Introducing Time-State Analytics
Let me start with some typical data analysis Conviva runs to support leading video streaming providers. Our customers care a lot about video buffering as it impacts user experience. To this end, they monitor “connection-induced rebuffering” to inform operational decisions, e.g., which users are suffering and how do we remediate them. A common query is: “How much time did a user spend in connection-induced rebuffering while using Content Delivery Network or CDN C1?”
While this intent is easy to state, computing such a metric at scale over raw measurement streams is certainly not. This query involves stateful and context-sensitive analysis over continuous time. That is a mouthful, so let me deconstruct it using the example in Figure 1.
Figure 1: A sequence of player events reported from which we need to compute rebuffering to inform real-time decisions for CDN selection.
- Stateful: We need to reconstruct the state of the video player from this event stream, e.g., when was it in initialization vs. play vs. buffering, when was it using different CDNs, and so on.
- Context-sensitive: We need to consider the context of other actions and history, e.g., not include time spent buffering during initialization or just after a user seek.
- Continuous time: We need to not only capture “events” but model continuous intervals, e.g., ignore buffering occurring within 5 seconds of seek.
Figure 2: Many domains of Big Data processing require stateful context-sensitive “Time-State Analytics” capabilities for driving operations.
We refer to these kinds of queries at Conviva as “Time-State Analytics.” These stateful context-sensitive analysis (over event streams with continuous time semantics) are in sharp contrast to traditional database queries that only need simple filter and aggregate operations over tabular data (like a spreadsheet). Capturing these kinds of metrics precisely and in real-time are mission critical for driving our customers’ operations.
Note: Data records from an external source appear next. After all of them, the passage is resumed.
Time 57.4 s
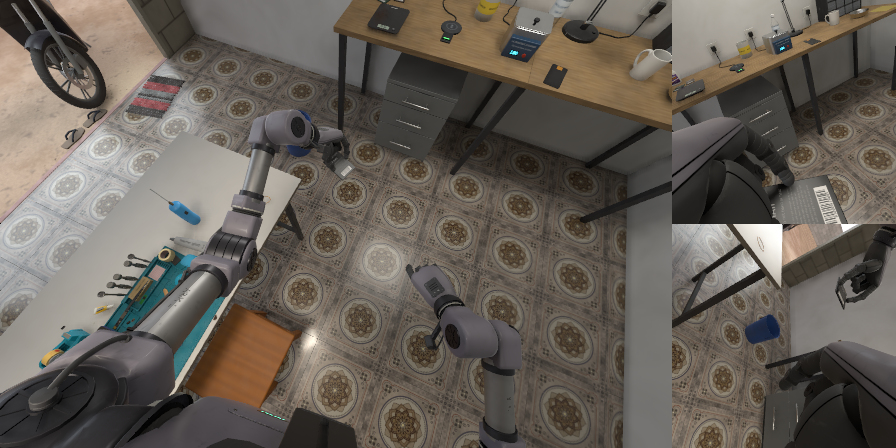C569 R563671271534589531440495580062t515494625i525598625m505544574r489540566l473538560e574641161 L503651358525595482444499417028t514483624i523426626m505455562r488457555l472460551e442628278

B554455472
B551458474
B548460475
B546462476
Now, if you’re wondering if these kinds of queries are critical for operations in your domain too, the answer is a resounding yes! Time-State Analytics pervades all domains of everyday life. Think about monitoring baggage delays in airline apps or food delivery tracking in app-based ordering (Apps); monitoring a user’s transaction journey to detect credit card fraud (Fintech); flagging computers for signs of intrusion (Cybersecurity); monitoring devices in the field to track their health (IoT); and many more.
All these examples involve modeling the “stateful” evolution of some real-world phenomena (e.g., user behavior, baggage status), over “continuous time” (e.g., within the last ten seconds) and carefully measured in the “context” of other events in that event stream (e.g., after clicking, after ordering).
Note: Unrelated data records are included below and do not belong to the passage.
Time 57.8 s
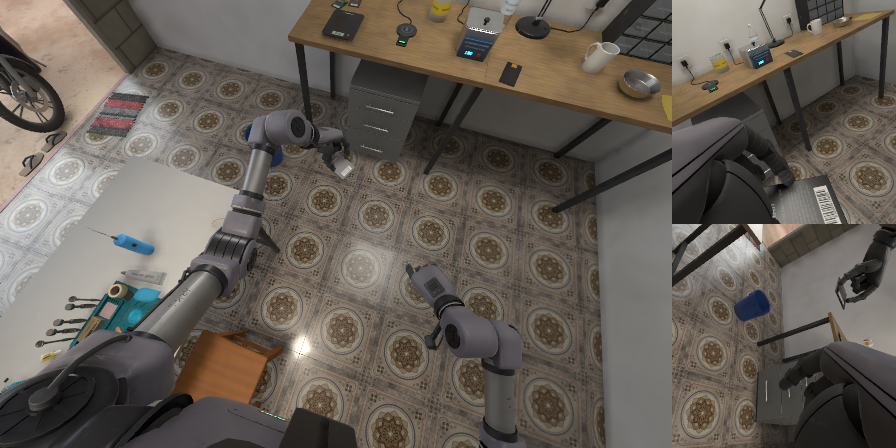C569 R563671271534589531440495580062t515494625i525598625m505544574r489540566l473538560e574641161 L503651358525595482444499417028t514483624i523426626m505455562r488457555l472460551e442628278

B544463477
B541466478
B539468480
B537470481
Key takeaway: Many domains require new “Time-State” analytics queries. They entail stateful, continuous time, and context-sensitive processing of large-scale event streams to drive technical and business operations that are not well served by traditional data processing.
Time-State Analytics needs a new data processing solution.
Even though Time-State requirements are pervasive, the ugly truth is that these are incredibly hard to implement. Why? Using traditional data processing systems involves high development effort/complexity and entails poor cost-performance tradeoffs at scale.
Conviva has more than 15 years of experience using state-of-the-art Big Data technologies (e.g., Hadoop, Apache Spark, Spark Streaming, Apache Druid) to serve its customers data analysis requirements. Using traditional database and streaming abstractions has consistently failed us in supporting Time-State Analytics queries, with respect to high development efforts and poor performance.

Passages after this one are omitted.